From owner-freebsd-current  Mon Mar 12 22:59:59 2001
Delivered-To: freebsd-current@freebsd.org
Received: from kyle.tandemedia.com (kyle.tandemedia.com [216.29.169.3])
	by hub.freebsd.org (Postfix) with ESMTP id 9641B37B718
	for <current@freebsd.org>; Mon, 12 Mar 2001 22:59:55 -0800 (PST)
	(envelope-from rmtodd@ichotolot.servalan.com)
Received: by kyle.tandemedia.com (Postfix, from userid 66)
	id 7D03355409; Tue, 13 Mar 2001 01:59:54 -0500 (EST)
Received: from ichotolot.servalan.com([127.0.0.1]) (2917 bytes) by servalan.servalan.com
	via sendmail with P:esmtp/R:smart_host/T:hacked-uux
	(sender: <rmtodd@ichotolot.servalan.com>) 
	id <m14ciTH-004MkiC@servalan.servalan.com>
	for <current@freebsd.org>; Tue, 13 Mar 2001 00:39:51 -0600 (CST)
	(Smail-3.2.0.111 2000-Feb-17 #1 built 2001-Jan-15)
Message-Id: <m14ciTH-004MkiC@servalan.servalan.com>
To: current@freebsd.org
Subject: Tracking down problem with booting large kernels (bug in locore.s)
Date: Tue, 13 Mar 2001 00:39:50 -0600
From: Richard Todd <rmtodd@ichotolot.servalan.com>
Sender: owner-freebsd-current@FreeBSD.ORG
Precedence: bulk
X-Loop: FreeBSD.ORG

On my system (dual PII/400 running -current), I've noticed for some time that
if I build a kernel with too many device drivers in it (where "too many" seems
to correspond to text size >3M for the resulting kernel), the system reboots
itself immediately upon booting with the new kernel.  Other people have noticed
this before (see the thread "Recent kernels won't boot" in the mailing list
archives at 
http://www.freebsd.org/mail/archive/2000/freebsd-current/20001015.freebsd-current.html
).
However, no fix for or cause of the problem was ever identified, and the
problem still exists in -current cvsuped as of today.   
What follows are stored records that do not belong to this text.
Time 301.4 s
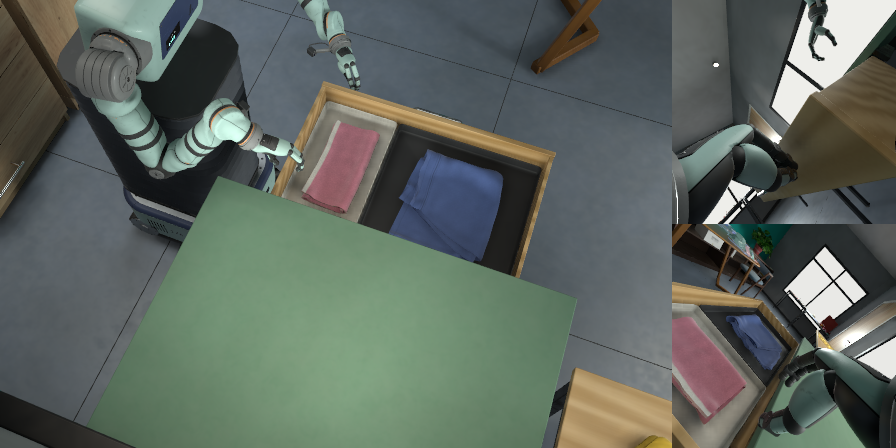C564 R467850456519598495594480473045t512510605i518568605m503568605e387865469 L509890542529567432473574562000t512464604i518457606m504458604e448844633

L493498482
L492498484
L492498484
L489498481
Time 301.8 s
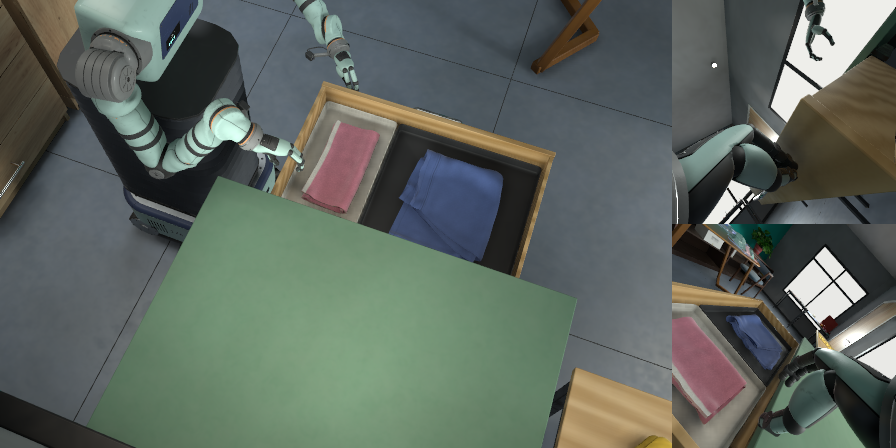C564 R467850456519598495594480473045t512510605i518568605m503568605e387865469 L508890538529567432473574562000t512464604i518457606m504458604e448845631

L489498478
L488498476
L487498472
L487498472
I spent some time tonight seeing if I could localize the exact place
of the crash, and had some luck finding where it's crashing.  The
problem is annoyingly hard to track down, as even booting with DDB and
boot -d wouldn't catch the bug; the kernel reboots before DDB starts.  I 
had to resort to sticking "hlt" instructions (or calls to cpu_halt()) in 
various places and seeing if I could get the kernel to hang (telling me that
the kernel had gotten as far as where I stuck the halt.)  I narrowed the crash
down to this area of locore.s (note the arrows).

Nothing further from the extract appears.